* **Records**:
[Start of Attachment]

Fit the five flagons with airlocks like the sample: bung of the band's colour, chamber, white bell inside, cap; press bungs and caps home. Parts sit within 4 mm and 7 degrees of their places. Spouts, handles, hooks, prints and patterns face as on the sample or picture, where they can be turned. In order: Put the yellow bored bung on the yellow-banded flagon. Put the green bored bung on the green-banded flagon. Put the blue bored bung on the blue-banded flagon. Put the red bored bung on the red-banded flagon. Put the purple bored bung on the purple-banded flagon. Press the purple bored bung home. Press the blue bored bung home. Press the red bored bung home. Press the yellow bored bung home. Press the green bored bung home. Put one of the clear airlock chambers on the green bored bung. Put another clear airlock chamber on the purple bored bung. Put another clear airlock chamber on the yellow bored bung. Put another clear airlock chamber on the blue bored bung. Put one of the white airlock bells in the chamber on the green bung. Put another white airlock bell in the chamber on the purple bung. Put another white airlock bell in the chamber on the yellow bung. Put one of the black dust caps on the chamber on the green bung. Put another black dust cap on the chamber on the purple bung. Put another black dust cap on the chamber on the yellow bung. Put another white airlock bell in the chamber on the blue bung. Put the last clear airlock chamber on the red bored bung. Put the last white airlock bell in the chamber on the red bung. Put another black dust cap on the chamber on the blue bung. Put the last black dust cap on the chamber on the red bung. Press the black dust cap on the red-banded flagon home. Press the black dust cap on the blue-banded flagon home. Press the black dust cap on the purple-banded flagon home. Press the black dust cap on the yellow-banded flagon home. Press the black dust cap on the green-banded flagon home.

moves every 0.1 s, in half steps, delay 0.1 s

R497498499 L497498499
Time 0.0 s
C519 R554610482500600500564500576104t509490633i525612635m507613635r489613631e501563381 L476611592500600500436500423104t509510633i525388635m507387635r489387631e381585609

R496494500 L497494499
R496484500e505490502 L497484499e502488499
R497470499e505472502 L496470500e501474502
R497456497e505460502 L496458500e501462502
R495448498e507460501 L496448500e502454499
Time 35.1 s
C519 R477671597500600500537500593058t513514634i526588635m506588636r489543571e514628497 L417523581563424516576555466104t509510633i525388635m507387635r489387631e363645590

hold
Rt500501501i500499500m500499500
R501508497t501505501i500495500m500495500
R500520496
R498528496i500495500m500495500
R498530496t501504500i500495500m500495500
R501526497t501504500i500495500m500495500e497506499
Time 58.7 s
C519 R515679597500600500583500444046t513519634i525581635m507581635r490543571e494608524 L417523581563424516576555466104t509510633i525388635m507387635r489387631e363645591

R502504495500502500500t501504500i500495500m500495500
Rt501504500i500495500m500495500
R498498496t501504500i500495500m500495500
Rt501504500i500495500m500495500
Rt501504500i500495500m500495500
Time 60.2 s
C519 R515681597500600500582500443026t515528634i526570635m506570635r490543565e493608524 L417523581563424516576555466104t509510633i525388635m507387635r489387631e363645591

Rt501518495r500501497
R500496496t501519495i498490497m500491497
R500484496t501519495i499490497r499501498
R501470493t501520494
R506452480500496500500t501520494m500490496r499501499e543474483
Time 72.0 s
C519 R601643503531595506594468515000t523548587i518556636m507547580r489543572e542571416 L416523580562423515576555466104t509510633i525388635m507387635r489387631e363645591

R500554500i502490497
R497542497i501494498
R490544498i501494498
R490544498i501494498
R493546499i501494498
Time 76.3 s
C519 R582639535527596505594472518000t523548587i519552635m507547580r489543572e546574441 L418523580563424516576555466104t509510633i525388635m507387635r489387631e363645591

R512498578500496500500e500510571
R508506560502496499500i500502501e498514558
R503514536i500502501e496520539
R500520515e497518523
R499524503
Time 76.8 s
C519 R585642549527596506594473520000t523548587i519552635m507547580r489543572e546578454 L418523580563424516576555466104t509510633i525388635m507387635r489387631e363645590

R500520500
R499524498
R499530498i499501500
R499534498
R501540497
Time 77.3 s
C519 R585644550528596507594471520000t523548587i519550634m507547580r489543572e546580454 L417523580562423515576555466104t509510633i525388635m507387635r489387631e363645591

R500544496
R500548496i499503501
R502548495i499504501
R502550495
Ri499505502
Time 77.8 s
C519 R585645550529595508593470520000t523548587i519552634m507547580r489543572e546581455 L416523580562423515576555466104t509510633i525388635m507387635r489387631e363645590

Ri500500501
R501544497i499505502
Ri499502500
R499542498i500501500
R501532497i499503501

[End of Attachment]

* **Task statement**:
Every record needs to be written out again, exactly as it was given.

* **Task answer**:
Fit the five flagons with airlocks like the sample: bung of the band's colour, chamber, white bell inside, cap; press bungs and caps home. Parts sit within 4 mm and 7 degrees of their places. Spouts, handles, hooks, prints and patterns face as on the sample or picture, where they can be turned. In order: Put the yellow bored bung on the yellow-banded flagon. Put the green bored bung on the green-banded flagon. Put the blue bored bung on the blue-banded flagon. Put the red bored bung on the red-banded flagon. Put the purple bored bung on the purple-banded flagon. Press the purple bored bung home. Press the blue bored bung home. Press the red bored bung home. Press the yellow bored bung home. Press the green bored bung home. Put one of the clear airlock chambers on the green bored bung. Put another clear airlock chamber on the purple bored bung. Put another clear airlock chamber on the yellow bored bung. Put another clear airlock chamber on the blue bored bung. Put one of the white airlock bells in the chamber on the green bung. Put another white airlock bell in the chamber on the purple bung. Put another white airlock bell in the chamber on the yellow bung. Put one of the black dust caps on the chamber on the green bung. Put another black dust cap on the chamber on the purple bung. Put another black dust cap on the chamber on the yellow bung. Put another white airlock bell in the chamber on the blue bung. Put the last clear airlock chamber on the red bored bung. Put the last white airlock bell in the chamber on the red bung. Put another black dust cap on the chamber on the blue bung. Put the last black dust cap on the chamber on the red bung. Press the black dust cap on the red-banded flagon home. Press the black dust cap on the blue-banded flagon home. Press the black dust cap on the purple-banded flagon home. Press the black dust cap on the yellow-banded flagon home. Press the black dust cap on the green-banded flagon home.

moves every 0.1 s, in half steps, delay 0.1 s

R497498499 L497498499
Time 0.0 s
C519 R554610482500600500564500576104t509490633i525612635m507613635r489613631e501563381 L476611592500600500436500423104t509510633i525388635m507387635r489387631e381585609

R496494500 L497494499
R496484500e505490502 L497484499e502488499
R497470499e505472502 L496470500e501474502
R497456497e505460502 L496458500e501462502
R495448498e507460501 L496448500e502454499
Time 35.1 s
C519 R477671597500600500537500593058t513514634i526588635m506588636r489543571e514628497 L417523581563424516576555466104t509510633i525388635m507387635r489387631e363645590

hold
Rt500501501i500499500m500499500
R501508497t501505501i500495500m500495500
R500520496
R498528496i500495500m500495500
R498530496t501504500i500495500m500495500
R501526497t501504500i500495500m500495500e497506499
Time 58.7 s
C519 R515679597500600500583500444046t513519634i525581635m507581635r490543571e494608524 L417523581563424516576555466104t509510633i525388635m507387635r489387631e363645591

R502504495500502500500t501504500i500495500m500495500
Rt501504500i500495500m500495500
R498498496t501504500i500495500m500495500
Rt501504500i500495500m500495500
Rt501504500i500495500m500495500
Time 60.2 s
C519 R515681597500600500582500443026t515528634i526570635m506570635r490543565e493608524 L417523581563424516576555466104t509510633i525388635m507387635r489387631e363645591

Rt501518495r500501497
R500496496t501519495i498490497m500491497
R500484496t501519495i499490497r499501498
R501470493t501520494
R506452480500496500500t501520494m500490496r499501499e543474483
Time 72.0 s
C519 R601643503531595506594468515000t523548587i518556636m507547580r489543572e542571416 L416523580562423515576555466104t509510633i525388635m507387635r489387631e363645591

R500554500i502490497
R497542497i501494498
R490544498i501494498
R490544498i501494498
R493546499i501494498
Time 76.3 s
C519 R582639535527596505594472518000t523548587i519552635m507547580r489543572e546574441 L418523580563424516576555466104t509510633i525388635m507387635r489387631e363645591

R512498578500496500500e500510571
R508506560502496499500i500502501e498514558
R503514536i500502501e496520539
R500520515e497518523
R499524503
Time 76.8 s
C519 R585642549527596506594473520000t523548587i519552635m507547580r489543572e546578454 L418523580563424516576555466104t509510633i525388635m507387635r489387631e363645590

R500520500
R499524498
R499530498i499501500
R499534498
R501540497
Time 77.3 s
C519 R585644550528596507594471520000t523548587i519550634m507547580r489543572e546580454 L417523580562423515576555466104t509510633i525388635m507387635r489387631e363645591

R500544496
R500548496i499503501
R502548495i499504501
R502550495
Ri499505502
Time 77.8 s
C519 R585645550529595508593470520000t523548587i519552634m507547580r489543572e546581455 L416523580562423515576555466104t509510633i525388635m507387635r489387631e363645590

Ri500500501
R501544497i499505502
Ri499502500
R499542498i500501500
R501532497i499503501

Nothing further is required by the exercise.